Machine Learning is a tool that is quickly becoming more and more available to enterprises. Although this new tool is very powerful, it is still often not well understood. This blog post intends to demystify the concepts around Machine Learning, define much of the vernacular common to the practice, and inform how Red Hat teams can help today. This post extends the information provided in our whiteboarding video.

Disciplines of Artificial Intelligence

Machine Learning is a general name given to an extensive collection of algorithms that are used to allow a computer to identify patterns in past data and use those patterns to predict future results. Computer Vision and Natural Language Processing both make heavy use of Machine Learning. 

The field of Machine Learning is considered to be a subset of a field called Artificial Intelligence. Often, the terms concatenated together as AI/ML, but it is important to understand the difference. Artificial Intelligence describes a computer making decisions just as an educated human might. In Artificial Intelligence, the computer is given instructions on how to make a decision rather than finding the rules from data. Business Rules and Process Automation are great examples of Artificial Intelligence that are not considered to be Machine Learning.

Within the past decade, the industry has seen a boom in the discipline of Deep Learning. This is a subset of Machine Learning that employs the use of large Artificial Neural Networks (ANN) to identify patterns in data. ANNs are algorithms designed to work similarly to the human brain. Deep Learning has the advantage of requiring less data preparation than traditional machine learning algorithms, but it also requires substantially more compute resources in return. Often, Machine Learning is assumed to be primarily Deep Learning. However, many algorithms exist that do not make use of ANNs and are not considered to be Deep Learning. Choosing the best algorithm for the problem at hand is the chief responsibility of the data scientist.

Styles of Machine Learning

Machine learning is typically classified by three learning styles: Supervised Learning, Unsupervised Learning, and Reinforcement Learning.

Supervised Learning is a style of learning where the computer is trained to map known inputs to known outputs based on known examples. For this style of learning to work, there must be good examples to give to the computer for it to learn. For this example set of data, called a training set, the answer must already be known. The process of attaching answers to the learning data set is called labeling the data. This learning can be used to perform two types of analysis: Regression and Classification. A regression problem is one where the output is a continuous number, like a home’s market value. A classification problem is one where the answer is one or many categories, like identifying objects in pictures. Supervised Learning is a fairly well-understood discipline, and many pre-trained algorithms exist.
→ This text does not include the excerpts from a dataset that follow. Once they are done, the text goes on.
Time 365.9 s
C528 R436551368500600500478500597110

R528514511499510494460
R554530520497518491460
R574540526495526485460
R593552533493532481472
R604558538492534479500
However, Supervised Learning does require clean and labeled data. 

Unsupervised Learning is a style of learning where the computer is trained to map known inputs to unknown outputs simply by recognizing patterns in the data. A training set of data is given to the algorithm, but the answers are not already known. Common analyses performed with Unsupervised Learning are Clustering and Anomaly Detection (although others exist). Clustering involves looking for data points that are close to each other and are easily grouped. Anomaly Detection involves recognizing common traits so that rare data points are identified. Unsupervised learning does not require training data to be labeled and does not require the data scientist to have deep domain knowledge in the data. However, these algorithms are more difficult in practice and require additional analysis to ensure the results are meaningful.

Reinforcement Learning is a style of learning where a computer is trained to take a series of actions to maximize a reward. This style of learning is often used when training a computer to play a game such as Chess or Go. With these algorithms, the computer can play the game and recognize which actions lead to a win or a loss. These algorithms provide the benefit that they can produce very finely tuned results. However, data scientists can only use these algorithms when the problem has some notion of a reward, and scientists can simulate the problem space. The computer will need to run through many simulations of the problem to learn realistic outcomes.

Machine Learning at Red Hat

Red Hat has employed data scientists for quite some time. One product of Red Hat’s Data Science Team is Red Hat Insights. This tool monitors Red Hat Enterprise Linux systems and identifies hardware or configuration issues before they manifest as outages. This tool is publicly available now and provided with every RHEL subscription.

Internally, Red Hat’s data scientists work primarily on OpenShift. Data science environments typically depend on a specific permutation of software dependencies and software versions that are easily standardized and versioned with containers. OpenShift is perfectly suited to provide compute resources to data scientists in a flexible and on-demand way that has not previously been possible in compute-intensive environments. Additionally, OpenShift allows data scientists to move their trained models into production with ease. The infrastructure used internally at Red Hat for data science has been open-sourced as the Open Data Hub project. This is publically available as a reference architecture to any enterprise looking to bootstrap their data science platform.